~A/N~ This is my first fan-fic, and I am more than willing to hear critique, in fact I love it, but if you're going to review and do nothing but hate, don't review :) I will be uploading the next 5 chapters, they are already written ASAP

Wind blows over the grass and flowers. Birdsong fills the air. I don't listen close enough to know what kind. I don't want to know. I sit in the meadow, breathing in the late-spring air. I try to keep my mind clear, the memories out. Focusing my gaze, I study every minute detail of a clover flower. I fill my mind with the little details of the simple flower because if I allow my mind to wander, the big details, the ugly details, the details that I wish didn't belong to my life, will fill my mind instead.
I watch as a tiny ant crawls out of one of the hollow, pink clover petals. With a deep sigh, I get up. I've been out here since dawn and it's now nearly noon. It's time to go back home. Walking with my hands in my jacket pockets, I make my way back to where the town used to be. I always expect to see the loose area in the fence that I would crawl through. It's no longer there. Instead, there is a gate in the chain-link fence. A gate that although always fastened, is never locked.

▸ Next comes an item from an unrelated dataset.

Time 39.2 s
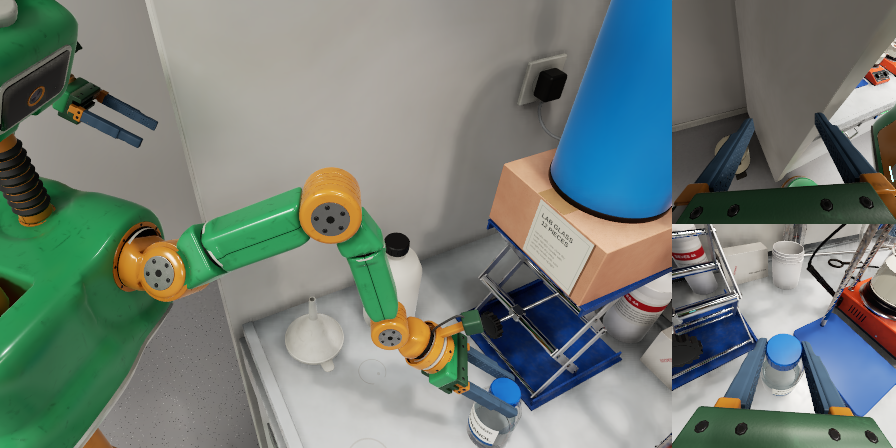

As I walk into where the town was, I avoid thinking about how it looked right after the bombing. There had been a thick blanket of ash covering the ground, with bones and bodies scattered everywhere. Now, the ash is gone, thanks to reconstruction crews and the elements. Where once stood the ruins of District 12, skeletal frames for new houses and shops now stand. It has been busy in 12. The new government decided to help rebuild it, allowing those who had survived the bombing a chance to live in their original home once it's complete. Not only that, but the government decided that since coal was not a real necessity, what with the multitude of alternate energy sources, District 12 will now be the nation's producer of medicine instead. Where once stood the coal-processing plant, there is now the makings of a large pharmacuetical lab. Yes, District 12 has changed tremendously since it was bombed two years ago.
I'm now entering the Victor's Village. It's the only place in 12 where the original buildings were unscathed. I walk past Peeta's, then Haymitch's house. Greasy Sae is waiting for me on my porch. "Ready to eat, Hon?" She asks as I walk up the steps. I give a slight smile and nod. Now that I think about it, I realize I haven't eaten yet today. I don't know why. Normally I bring something with me on my daily dawn walk. "Food's in the pot. Finished cooking a few minutes ago," says Sae. I walk in, hang up my father's leather hunting jacket and pull off my boots. I walk towards the back of the house, into the kitchen. I stop. I see a sight that's quite normal, but I'm nevertheless surprised. Peeta is sitting at my kitchen table, waiting for me. We often eat lunch together, but I had seen smoke coming from his chimney and smelled baking bread when I had come into the Village. I had assumed he was busy baking and that we wouldn't be eating together.
"Why didn't Sae tell me you were in here?" I ask as Peeta gets up and walks over to me. We're both smiling, and I know I smile even more as he hugs me. "I asked her not to tell. I wanted to surprise you. Not very easy when you and I make up half of the residents of this place. That's why I even rigged my house to make you think I was over there. I'll tell why after lunch."
I let go and walk over to the pot over the fire. Inside is stew. It's venison though, not lamb. Lamb is not common game in the woods of 12. Deer, now those I can hunt any day. I ladle out stew into two bowls, then we sit down across from each other. When we've finished eating, I look at Peeta with raised eyebrows.
"Well, I'm surprised. Now, why did you want to surprise me?" Peeta swallows the last of his stew, then gives me a melancholy smile. "Don't you think you deserve something special today? Katniss, it's May eighth." I stare at him, blankly. What does this have to do with me? What's so special about May eighth? Then it suddenly dawns on me. I give a sharp intake of breath, and close my eyes. Peeta has reminded me what today is, but I also realize that its meaning had completely changed. It's my nineteenth birthday.
First I'm in disbelief that I'd forgotten. Today is the the first time I have have a birthday without the Hunger Games a part of my life. No tessarae to take out. No increase of unlucky odds. No games next month. No Capitol, no threats, no Snow. It should no longer be tainted with anxiety. Then I remember why I don't really care to remember my birthday anymore. It's because those I would share it with are gone now.
Father is long dead. Gale is in District 2 helping their district's government branch. Mother is in District 4, working as a nurse in their hospital. Prim. Oh, how my heart aches the most as I realize that for the first time since she was born when I was three years old, I will have my birthday without her there with me. I won't ever have her there with me again. Prim is dead.